Compressed sensing reconstruction of LDPC code

ZHANG Yi, DA Xin-yu, CHU Zhen-yong   

  1. School of Information and Navigation, Air Force Engineering University, Xi'an 710077, China
  • Received:2013-08-23 Online:2015-05-01 Published:2015-05-01

摘要: 针对压缩感知(CS)中由观测噪声引起的信号重建误差问题,提出利用非相关性约束理论作为衡量压缩重建条件的重构误差向量的方法。该方法基于线性分组码中稀疏校验矩阵的零化子特性,建立了以误差向量为目标信号的线性规划问题,实现了低密度奇偶校验(LDPC)码的压缩感知重构。仿真结果表明:在加性高斯白噪声信道和原对偶内点算法下,选取的3种LDPC码均具备较强的信号重构能力,其中MacKay随机码的相关性系数较小,因此在信噪比为-1 dB时就可达到100%的误差向量重构成功率。同时表明在满足误比特率要求下,CS-LDPC码可使系统实现低信噪比下的高可靠性通信。

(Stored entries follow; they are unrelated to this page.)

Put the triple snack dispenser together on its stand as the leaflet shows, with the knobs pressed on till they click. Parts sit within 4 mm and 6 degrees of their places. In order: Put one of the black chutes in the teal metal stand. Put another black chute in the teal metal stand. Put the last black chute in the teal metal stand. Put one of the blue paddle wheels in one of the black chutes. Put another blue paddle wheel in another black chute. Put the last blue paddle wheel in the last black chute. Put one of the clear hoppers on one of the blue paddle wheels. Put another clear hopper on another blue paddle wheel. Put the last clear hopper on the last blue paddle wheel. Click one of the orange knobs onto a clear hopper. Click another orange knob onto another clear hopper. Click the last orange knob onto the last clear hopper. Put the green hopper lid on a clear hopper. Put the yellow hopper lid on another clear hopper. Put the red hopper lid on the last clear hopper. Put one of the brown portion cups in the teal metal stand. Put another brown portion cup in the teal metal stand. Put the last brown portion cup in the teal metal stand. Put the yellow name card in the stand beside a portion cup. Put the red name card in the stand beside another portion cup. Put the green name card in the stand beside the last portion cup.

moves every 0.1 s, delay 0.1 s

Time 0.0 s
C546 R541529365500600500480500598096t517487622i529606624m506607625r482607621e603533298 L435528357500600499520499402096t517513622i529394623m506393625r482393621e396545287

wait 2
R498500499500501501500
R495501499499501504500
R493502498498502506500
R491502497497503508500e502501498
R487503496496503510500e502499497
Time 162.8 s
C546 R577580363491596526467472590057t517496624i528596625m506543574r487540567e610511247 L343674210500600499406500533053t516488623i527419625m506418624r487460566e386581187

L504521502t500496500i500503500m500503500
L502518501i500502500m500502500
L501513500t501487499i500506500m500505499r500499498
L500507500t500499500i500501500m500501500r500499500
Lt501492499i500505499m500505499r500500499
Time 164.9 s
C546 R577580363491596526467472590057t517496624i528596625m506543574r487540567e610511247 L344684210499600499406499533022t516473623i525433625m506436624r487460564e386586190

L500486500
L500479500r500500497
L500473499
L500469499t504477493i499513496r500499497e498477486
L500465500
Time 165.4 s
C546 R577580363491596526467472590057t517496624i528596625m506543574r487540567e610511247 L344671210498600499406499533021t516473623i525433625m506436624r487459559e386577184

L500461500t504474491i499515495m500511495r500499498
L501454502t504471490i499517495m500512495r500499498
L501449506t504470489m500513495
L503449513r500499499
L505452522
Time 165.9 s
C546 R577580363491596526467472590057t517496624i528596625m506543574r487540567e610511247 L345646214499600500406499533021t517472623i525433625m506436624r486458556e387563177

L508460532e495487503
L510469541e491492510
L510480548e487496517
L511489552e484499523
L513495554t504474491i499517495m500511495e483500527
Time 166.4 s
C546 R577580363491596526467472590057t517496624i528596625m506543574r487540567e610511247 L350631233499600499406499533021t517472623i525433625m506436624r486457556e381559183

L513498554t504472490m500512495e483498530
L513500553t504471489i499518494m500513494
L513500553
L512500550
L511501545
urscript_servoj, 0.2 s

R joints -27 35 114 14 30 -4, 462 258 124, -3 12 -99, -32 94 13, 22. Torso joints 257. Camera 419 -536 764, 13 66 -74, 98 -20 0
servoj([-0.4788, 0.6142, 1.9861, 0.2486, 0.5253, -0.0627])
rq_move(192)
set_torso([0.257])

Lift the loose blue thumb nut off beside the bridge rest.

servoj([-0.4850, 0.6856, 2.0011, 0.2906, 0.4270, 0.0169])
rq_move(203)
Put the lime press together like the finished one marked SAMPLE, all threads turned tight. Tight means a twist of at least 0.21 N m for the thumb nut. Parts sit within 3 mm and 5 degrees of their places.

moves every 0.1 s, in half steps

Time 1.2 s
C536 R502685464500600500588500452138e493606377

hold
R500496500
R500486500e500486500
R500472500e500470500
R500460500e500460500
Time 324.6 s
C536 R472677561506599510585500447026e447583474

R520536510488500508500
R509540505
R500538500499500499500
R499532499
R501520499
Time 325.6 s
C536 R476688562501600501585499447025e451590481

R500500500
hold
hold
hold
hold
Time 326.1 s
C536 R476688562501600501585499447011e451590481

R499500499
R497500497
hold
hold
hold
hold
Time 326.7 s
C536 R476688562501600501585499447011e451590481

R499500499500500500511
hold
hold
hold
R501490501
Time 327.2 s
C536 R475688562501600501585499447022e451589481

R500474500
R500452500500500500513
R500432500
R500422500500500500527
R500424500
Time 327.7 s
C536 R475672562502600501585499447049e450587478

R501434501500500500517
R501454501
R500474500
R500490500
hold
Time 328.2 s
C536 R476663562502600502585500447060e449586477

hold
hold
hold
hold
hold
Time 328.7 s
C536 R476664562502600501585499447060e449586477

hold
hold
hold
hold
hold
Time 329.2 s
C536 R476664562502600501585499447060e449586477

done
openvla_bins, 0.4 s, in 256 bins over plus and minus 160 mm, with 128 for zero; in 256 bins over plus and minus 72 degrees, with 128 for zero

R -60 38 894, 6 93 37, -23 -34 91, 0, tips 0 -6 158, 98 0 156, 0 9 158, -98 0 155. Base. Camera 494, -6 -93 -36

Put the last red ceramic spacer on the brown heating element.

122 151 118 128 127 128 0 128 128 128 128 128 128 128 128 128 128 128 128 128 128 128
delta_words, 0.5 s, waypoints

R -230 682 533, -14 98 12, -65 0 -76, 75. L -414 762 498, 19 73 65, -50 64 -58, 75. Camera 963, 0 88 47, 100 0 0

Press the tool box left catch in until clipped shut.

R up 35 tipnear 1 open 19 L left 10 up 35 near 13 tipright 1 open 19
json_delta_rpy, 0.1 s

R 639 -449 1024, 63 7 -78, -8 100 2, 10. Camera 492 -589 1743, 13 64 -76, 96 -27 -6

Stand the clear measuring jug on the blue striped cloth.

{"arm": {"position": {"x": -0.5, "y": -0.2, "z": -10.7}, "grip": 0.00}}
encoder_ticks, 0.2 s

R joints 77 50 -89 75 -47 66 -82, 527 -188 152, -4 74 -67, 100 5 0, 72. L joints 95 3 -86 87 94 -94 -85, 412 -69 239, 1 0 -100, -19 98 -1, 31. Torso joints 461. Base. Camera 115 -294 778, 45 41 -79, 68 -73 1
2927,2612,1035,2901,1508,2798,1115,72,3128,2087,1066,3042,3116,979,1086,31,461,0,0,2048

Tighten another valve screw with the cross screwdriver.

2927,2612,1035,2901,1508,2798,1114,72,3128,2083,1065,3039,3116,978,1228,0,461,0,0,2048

关键词: 通信技术, 压缩感知, 低密度奇偶校验码, 信号重构, 互相关系数, 零化子矩阵

Abstract: In order to resolve the problem of signal reconstruction error caused by observation noise in Compressed Sensing (CS), a method is proposed to reconstruct error vectors using the theory of non-correlation constraint as the condition. In this method, a linear programming for error vectors is established based on the annihilator property of sparse check matrix; and compressed sensing reconstruction for Low-Density Parity-Check (LDPC) codes is implemented. Under an additive white Gauss noise channel and primal-dual interior point algorithm, simulations show that three selected (LDPC) codes all satisfy non-correlation constraint condition with high reconstruction ability. Moreover, the correlation coefficient of MacKay random codes is smaller, therefore 100% success rate is obtained in reconstructing error vectors with SNR of -1 dB. The simulation results also show that under the condition of satisfying the requirement of Bit Error Rate (BER) performance, high reliability communication can be achieved with low SNR by the proposed CS-LDPC codes.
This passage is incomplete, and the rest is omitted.